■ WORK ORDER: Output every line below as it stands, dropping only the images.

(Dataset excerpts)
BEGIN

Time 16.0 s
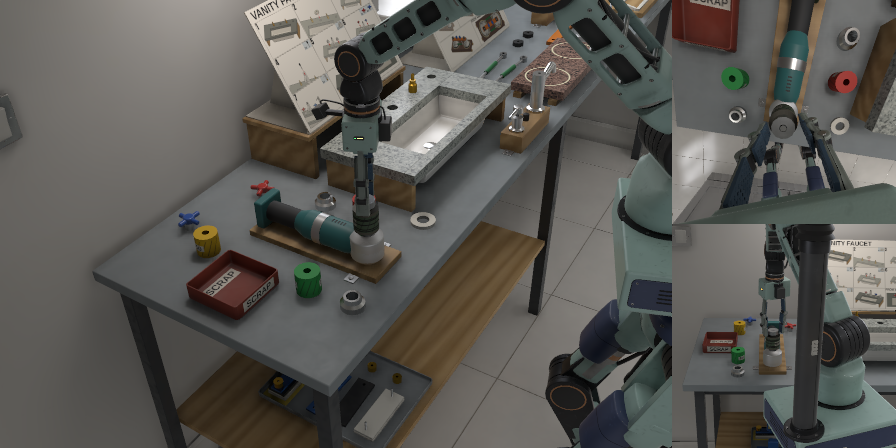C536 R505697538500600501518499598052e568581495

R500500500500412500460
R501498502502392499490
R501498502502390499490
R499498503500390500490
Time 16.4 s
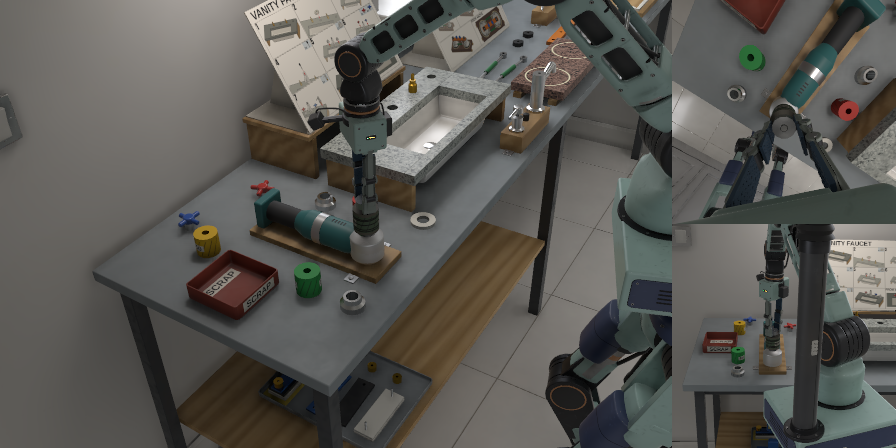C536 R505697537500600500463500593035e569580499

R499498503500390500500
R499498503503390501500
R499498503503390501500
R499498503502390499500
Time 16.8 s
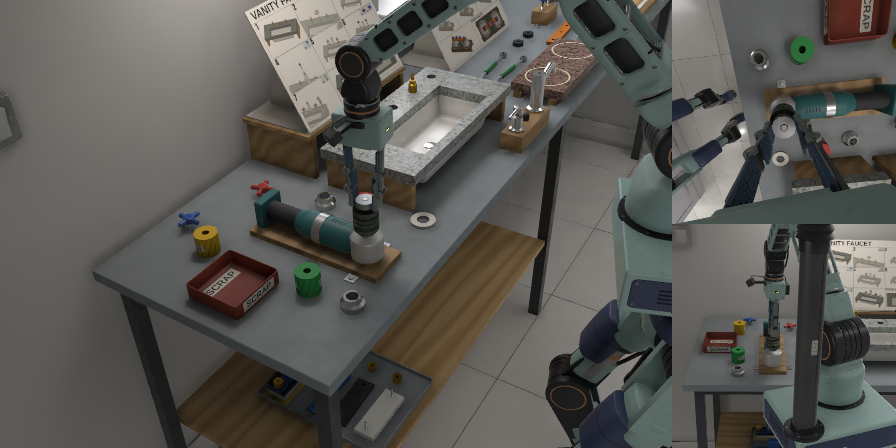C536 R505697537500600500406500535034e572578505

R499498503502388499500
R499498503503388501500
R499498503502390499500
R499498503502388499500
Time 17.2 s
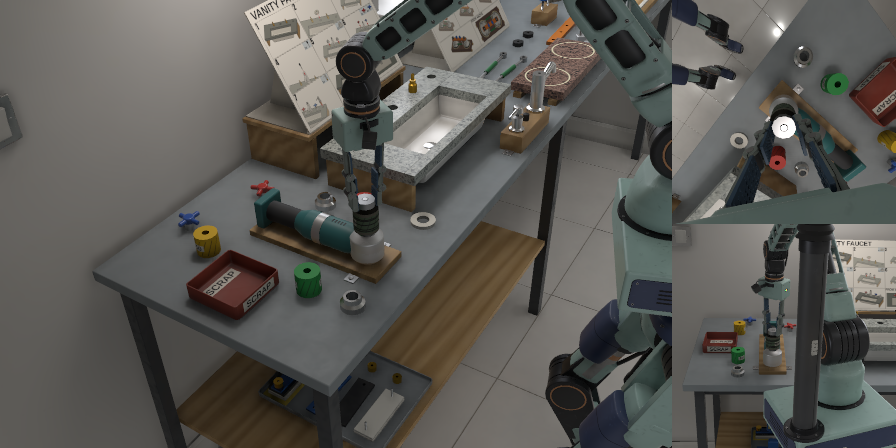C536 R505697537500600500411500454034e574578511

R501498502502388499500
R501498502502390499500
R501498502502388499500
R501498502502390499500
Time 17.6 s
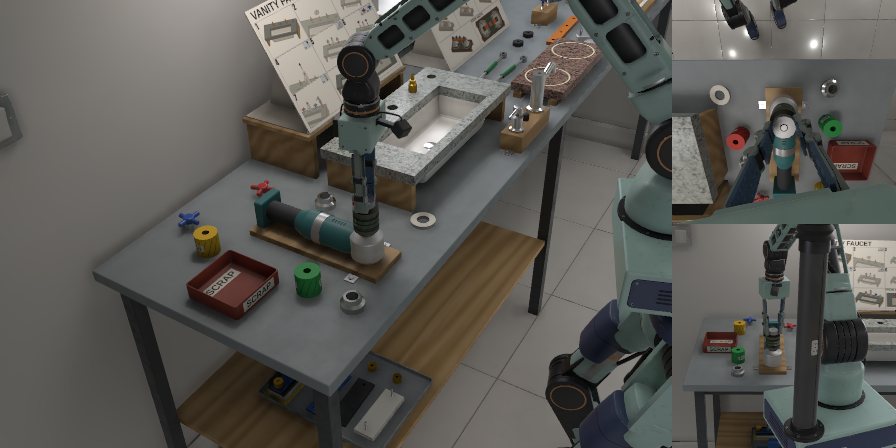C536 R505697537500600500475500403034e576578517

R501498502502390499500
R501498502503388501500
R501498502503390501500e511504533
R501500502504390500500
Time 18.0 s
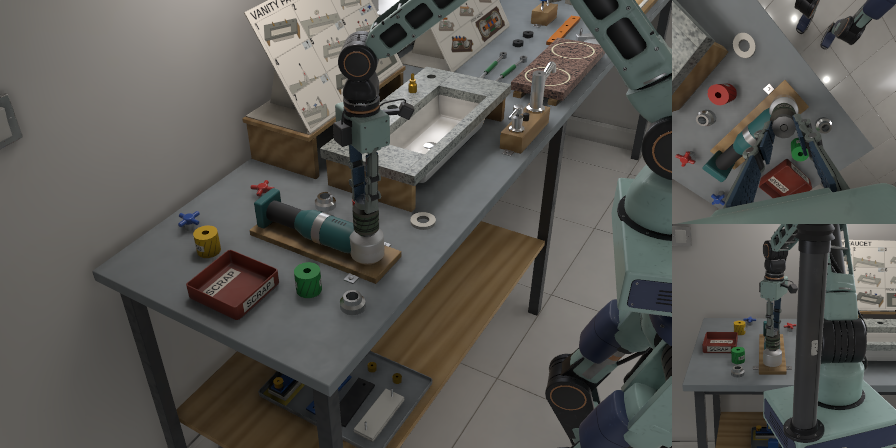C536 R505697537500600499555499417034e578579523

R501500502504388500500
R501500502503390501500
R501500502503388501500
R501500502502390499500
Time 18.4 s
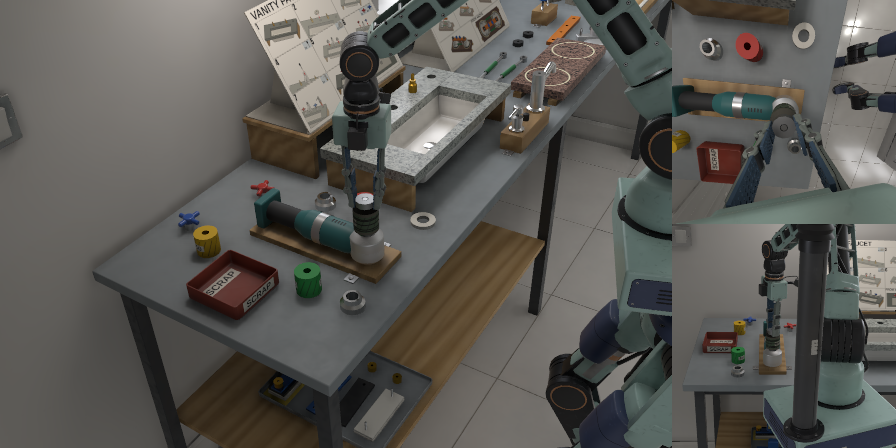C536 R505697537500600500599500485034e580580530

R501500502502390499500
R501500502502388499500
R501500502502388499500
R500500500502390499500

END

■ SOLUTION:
Time 16.0 s
C536 R505697538500600501518499598052e568581495

R500500500500412500460
R501498502502392499490
R501498502502390499490
R499498503500390500490
Time 16.4 s
C536 R505697537500600500463500593035e569580499

R499498503500390500500
R499498503503390501500
R499498503503390501500
R499498503502390499500
Time 16.8 s
C536 R505697537500600500406500535034e572578505

R499498503502388499500
R499498503503388501500
R499498503502390499500
R499498503502388499500
Time 17.2 s
C536 R505697537500600500411500454034e574578511

R501498502502388499500
R501498502502390499500
R501498502502388499500
R501498502502390499500
Time 17.6 s
C536 R505697537500600500475500403034e576578517

R501498502502390499500
R501498502503388501500
R501498502503390501500e511504533
R501500502504390500500
Time 18.0 s
C536 R505697537500600499555499417034e578579523

R501500502504388500500
R501500502503390501500
R501500502503388501500
R501500502502390499500
Time 18.4 s
C536 R505697537500600500599500485034e580580530

R501500502502390499500
R501500502502388499500
R501500502502388499500
R500500500502390499500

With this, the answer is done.